Gone are the days when children and students need to hide their comic books from the parents and teachers in order to enjoy them secretly. Thanks to webtoons, folks can read comics anywhere on the Internet. But have you ever come across a publishing platform that primarily posts webtoons and generates substantial revenue from ads?
We bet you haven’t if you are not a comics geek or from Korea. In Korea, 1 in 3 people is reading webtoons on the smartphone every week (Src). And when you ask a person about his/her favorite webtoon platform, chances are high that you’ll be introduced to Naver’s Webtoons, a publishing portal for comic lovers.
Naver, which is the leading search engine in South Korea, attracts the largest number of comics fans, and Webtoons has been contributing hugely to Naver’s overall revenue since its inception. So, is this the reason why we chose Webtoons for our next Becoming series? Well, of course, revenue matters the most. But Webtoons’ unique and interesting growth strategies are the factors that attracted us towards it.
To give you an overview of their growth rate in the past decade, here are a few statistics:
- Webtoons started as a startup in 2004 and outpaced some of its competitors such as Daum, another search portal that has the second-largest share in the Korean market.
- Webtoons made its international debut in 2014. For 10 years, the publishing portal thrived in Korea, and as of today, more than 41 million comic geeks across the globe visit the website monthly.
- Last year, Naver’s Webtoons app became the No. 1 in not only in Korea but also in Japan. The app is installed on more than 50 million people’s mobile devices. Sales grew fast, and the company hit $502 million in revenue.
How it all started?
Webtoons.com was launched by Junkoo Kim, a self-proclaimed comics geek in 2004. Back in the late 90s, the Korean economy was collapsing including the Manhwa (Korean term for animated cartoons) industry. As many comic companies were shutting down the production, Junkoo Kim wanted to help webtoon lovers by getting the comics into their hands for free. Kim brainwashed his mind and ended up establishing an in-house startup, Webtoons.
Number of Artists – 4 (Src).
Where Are They Today?
Naver’s Webtoons revenue totaled ~60 billion won (175% YoY Growth) and hit 60 million monthly visitors last year. Over the past two years, Naver’s Webtoons saw a hike of 71% in its monthly readers (Src). The global monthly impressions of Webtoons are 328,000,000 (328 million).
“When your hobby becomes your career, you will always stay motivated. Think of founding a company as one of the ways to pursue what you love to do.”

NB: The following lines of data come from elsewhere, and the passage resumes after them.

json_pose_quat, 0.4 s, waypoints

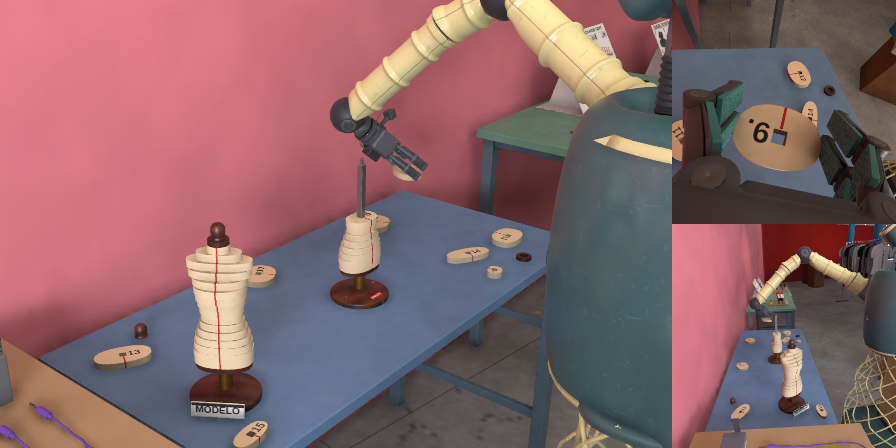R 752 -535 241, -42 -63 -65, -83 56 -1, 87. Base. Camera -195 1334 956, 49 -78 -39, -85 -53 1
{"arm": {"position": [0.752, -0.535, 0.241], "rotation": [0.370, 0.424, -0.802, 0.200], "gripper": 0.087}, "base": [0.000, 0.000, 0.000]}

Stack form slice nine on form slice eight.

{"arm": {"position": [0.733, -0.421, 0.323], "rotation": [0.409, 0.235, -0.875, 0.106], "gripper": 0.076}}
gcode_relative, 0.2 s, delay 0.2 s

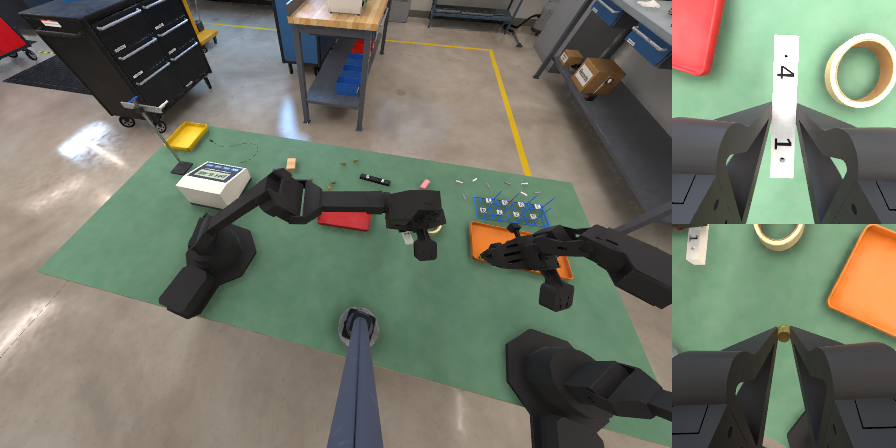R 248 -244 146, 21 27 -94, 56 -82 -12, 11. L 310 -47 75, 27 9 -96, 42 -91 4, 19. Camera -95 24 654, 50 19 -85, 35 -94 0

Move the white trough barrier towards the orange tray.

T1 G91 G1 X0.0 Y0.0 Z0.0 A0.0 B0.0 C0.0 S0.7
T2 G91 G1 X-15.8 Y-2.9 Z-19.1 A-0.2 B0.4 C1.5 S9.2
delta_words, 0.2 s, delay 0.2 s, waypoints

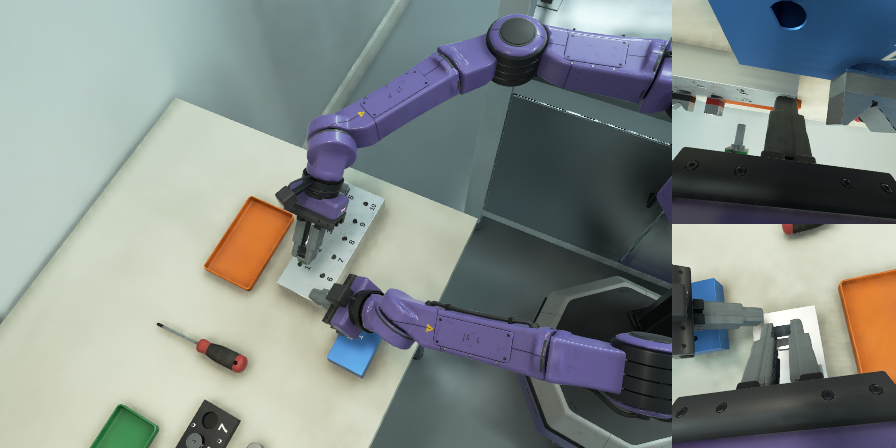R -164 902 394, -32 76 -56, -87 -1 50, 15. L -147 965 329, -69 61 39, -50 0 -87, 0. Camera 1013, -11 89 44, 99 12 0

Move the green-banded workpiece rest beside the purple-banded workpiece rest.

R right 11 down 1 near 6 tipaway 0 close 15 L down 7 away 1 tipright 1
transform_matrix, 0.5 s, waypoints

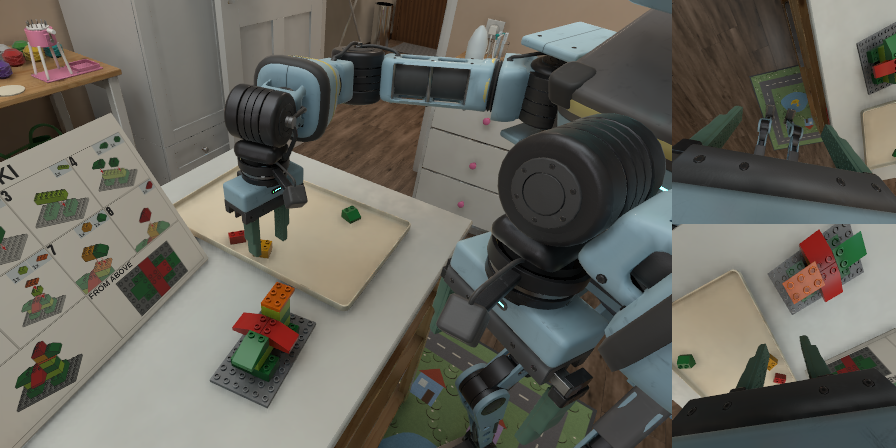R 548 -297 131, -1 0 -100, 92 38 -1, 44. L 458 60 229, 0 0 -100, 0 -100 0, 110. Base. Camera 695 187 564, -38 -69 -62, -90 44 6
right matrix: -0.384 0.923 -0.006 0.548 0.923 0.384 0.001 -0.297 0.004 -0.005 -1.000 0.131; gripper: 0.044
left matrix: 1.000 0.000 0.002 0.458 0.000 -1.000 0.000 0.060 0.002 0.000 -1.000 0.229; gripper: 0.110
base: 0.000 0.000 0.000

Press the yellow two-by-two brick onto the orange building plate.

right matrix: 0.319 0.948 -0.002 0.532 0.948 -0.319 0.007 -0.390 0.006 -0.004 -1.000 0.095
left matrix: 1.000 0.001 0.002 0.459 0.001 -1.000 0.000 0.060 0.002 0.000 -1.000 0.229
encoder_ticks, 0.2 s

– Junkoo Kim, CEO, Webtoons (Src)
The Early Years (Till 2013)
It was 2004 when the traditional comics industries were about to crash due to pummeling by the rampant copyright infringements. Amidst those uncertain days, a comics geek, Junkoo Kim, who grew up reading hundreds of Japanese and Korean comics, thought of ways to get new and original cartoons. And this brainchild of JunKoo Kim introduced Webtoons to the Korean people who were already scrolling through the web pages.
“There weren’t any series coming out, there were no big hits and there weren’t any comics I could read.”
– JunKoo Kim,CEO and Founder, Webtoons (Src)
When Junkoo launched Webtoons.com, he wasn’t a part of Naver corporation as it wasn’t planned that way. In fact, the whole purpose of Webtoons was to turn his interests into a career. However, he knew to expand the startup, he’d required a financial hub and a team to run the website.
Soon after creating the website, Junkoo Kim came to know about Naver Corporation investing in online comics and cartoons. So, he applied to the company even when there was no team for Webtoons. Unsurprisingly, the company found him passionate and decided to invest.
Initially, the challenge in front of the publisher was to find the perfect format to display comics on the web pages. Traditional comics could be designed and read from one panel to another panel horizontally. But, to read digital content, readers cannot flip a page and have to scroll through one page. And this was something new to him. Besides, there were a limited number of artists who had the capability of drawing comics in a scrolling manner.
So, how did he manage to find people and a way around this? The publisher took the help of a third-party and developed an effective Canvas.